CephPgDown #
Some Ceph placement groups are down. Please ensure that all the data are available.
Alert Rule
alert: CephPgDown
annotations:
description: |-
Some Ceph placement groups are down. Please ensure that all the data are available.
VALUE = {{ $value }}
LABELS = {{ $labels }}
runbook: https://srerun.github.io/prometheus-alerts/runbooks/ceph-internal/cephpgdown/
summary: Ceph PG down (instance {{ $labels.instance }})
expr: ceph_pg_down > 0
for: 0m
labels:
severity: critical
Meaning #
The CephPgDown alert is triggered when one or more Ceph placement groups (PGs) are in a down state. This indicates that data availability is at risk, as PGs are responsible for storing and managing data in a Ceph cluster.
Impact #
The impact of this alert is high, as it can lead to data unavailability and potential data loss.
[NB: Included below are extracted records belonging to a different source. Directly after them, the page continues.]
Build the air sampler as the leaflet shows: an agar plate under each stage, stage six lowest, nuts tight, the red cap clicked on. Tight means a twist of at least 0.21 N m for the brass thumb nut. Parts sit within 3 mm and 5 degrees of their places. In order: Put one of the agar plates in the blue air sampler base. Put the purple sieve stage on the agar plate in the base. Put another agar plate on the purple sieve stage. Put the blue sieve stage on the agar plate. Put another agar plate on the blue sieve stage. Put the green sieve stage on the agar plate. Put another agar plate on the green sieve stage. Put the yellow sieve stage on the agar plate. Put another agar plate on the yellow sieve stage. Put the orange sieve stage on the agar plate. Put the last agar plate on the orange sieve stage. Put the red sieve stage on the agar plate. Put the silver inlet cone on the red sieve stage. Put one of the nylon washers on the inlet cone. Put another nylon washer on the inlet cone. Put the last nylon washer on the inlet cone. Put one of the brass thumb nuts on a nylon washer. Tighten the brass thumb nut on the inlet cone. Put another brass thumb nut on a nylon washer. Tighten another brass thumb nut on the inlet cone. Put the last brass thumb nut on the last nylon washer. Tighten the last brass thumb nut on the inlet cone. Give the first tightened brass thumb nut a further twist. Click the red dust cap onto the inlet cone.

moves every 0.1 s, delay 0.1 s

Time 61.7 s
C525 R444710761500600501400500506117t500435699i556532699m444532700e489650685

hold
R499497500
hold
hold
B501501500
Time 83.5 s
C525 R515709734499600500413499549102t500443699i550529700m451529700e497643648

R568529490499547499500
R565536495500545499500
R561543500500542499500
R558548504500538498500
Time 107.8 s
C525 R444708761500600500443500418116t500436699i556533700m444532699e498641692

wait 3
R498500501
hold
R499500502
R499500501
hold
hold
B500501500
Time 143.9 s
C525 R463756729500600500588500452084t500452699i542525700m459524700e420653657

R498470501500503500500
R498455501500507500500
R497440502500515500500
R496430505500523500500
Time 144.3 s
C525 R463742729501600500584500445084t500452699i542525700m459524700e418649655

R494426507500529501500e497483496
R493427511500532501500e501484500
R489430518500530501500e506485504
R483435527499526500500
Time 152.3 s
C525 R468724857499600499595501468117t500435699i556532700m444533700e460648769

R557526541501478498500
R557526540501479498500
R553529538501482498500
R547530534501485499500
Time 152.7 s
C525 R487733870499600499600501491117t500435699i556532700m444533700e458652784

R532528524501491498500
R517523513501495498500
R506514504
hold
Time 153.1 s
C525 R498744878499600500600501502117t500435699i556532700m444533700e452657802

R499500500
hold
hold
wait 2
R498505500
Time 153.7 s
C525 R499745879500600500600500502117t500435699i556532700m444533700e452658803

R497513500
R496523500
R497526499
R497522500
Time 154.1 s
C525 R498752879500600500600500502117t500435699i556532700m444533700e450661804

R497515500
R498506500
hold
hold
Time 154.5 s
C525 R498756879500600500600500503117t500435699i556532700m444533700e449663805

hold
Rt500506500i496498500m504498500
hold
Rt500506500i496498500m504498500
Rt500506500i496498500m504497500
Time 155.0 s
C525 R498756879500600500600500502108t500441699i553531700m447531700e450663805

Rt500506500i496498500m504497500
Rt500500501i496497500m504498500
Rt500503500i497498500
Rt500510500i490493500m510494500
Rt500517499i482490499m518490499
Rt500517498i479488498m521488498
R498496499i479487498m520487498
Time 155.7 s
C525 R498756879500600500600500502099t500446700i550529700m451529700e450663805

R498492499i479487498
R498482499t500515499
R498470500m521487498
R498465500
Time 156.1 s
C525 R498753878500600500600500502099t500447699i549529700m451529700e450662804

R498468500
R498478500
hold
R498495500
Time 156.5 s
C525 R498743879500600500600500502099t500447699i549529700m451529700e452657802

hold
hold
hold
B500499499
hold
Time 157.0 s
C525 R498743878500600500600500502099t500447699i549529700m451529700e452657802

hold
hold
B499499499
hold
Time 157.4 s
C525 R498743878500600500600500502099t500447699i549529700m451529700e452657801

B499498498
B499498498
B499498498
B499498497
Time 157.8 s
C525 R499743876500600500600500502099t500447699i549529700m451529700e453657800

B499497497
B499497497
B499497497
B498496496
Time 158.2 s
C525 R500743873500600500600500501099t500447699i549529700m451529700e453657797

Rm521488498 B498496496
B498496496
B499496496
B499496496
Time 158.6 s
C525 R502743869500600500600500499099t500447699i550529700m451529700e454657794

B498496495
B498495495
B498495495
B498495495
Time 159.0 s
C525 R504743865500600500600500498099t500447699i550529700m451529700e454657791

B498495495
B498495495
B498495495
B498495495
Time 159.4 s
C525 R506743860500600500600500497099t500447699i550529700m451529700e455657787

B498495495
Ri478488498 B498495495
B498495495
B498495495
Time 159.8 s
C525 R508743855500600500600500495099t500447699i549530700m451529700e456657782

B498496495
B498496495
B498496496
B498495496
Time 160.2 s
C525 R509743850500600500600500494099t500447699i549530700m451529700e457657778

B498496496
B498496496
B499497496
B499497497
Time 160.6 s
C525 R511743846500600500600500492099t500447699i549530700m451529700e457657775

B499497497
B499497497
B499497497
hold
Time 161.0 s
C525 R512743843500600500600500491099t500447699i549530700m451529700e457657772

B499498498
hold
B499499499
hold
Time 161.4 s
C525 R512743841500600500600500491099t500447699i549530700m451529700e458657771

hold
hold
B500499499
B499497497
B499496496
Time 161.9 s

If left unaddressed, this issue can cause:
- Data inaccessibility
- Application downtime
- Data loss or corruption
Diagnosis #
To diagnose the issue, follow these steps:
- Check the Ceph cluster’s overall health using the Ceph dashboard or command-line tools.
- Identify the specific PGs that are down using the Ceph command
ceph pg dump
. - Check the Ceph node’s system logs for any error messages related to the down PGs.
- Verify that all Ceph nodes are running and reachable.
- Check the network connectivity between Ceph nodes.
Look for common causes of PG downtime, such as:
- Node failures or restarts
- Network connectivity issues
- Disk failures or corruption
- Configuration errors
Mitigation #
To mitigate the issue, follow these steps:
- Identify the root cause of the PG downtime and address it accordingly.
- If a node is down, restart it or replace it if necessary.
- If network connectivity is the issue, restore connectivity between nodes.
- If disk failures or corruption are the cause, replace the faulty disks and run
ceph pg repair
to recover data. - If configuration errors are the cause, correct the configuration and restart the affected nodes.
- Once the root cause is addressed, run
ceph pg repair
to recover the down PGs. - Monitor the Ceph cluster’s health and verify that all PGs are up and running.
- Perform a data scrub to ensure data integrity.
Remember to follow proper change management procedures and communicate with stakeholders before making any changes to the Ceph cluster.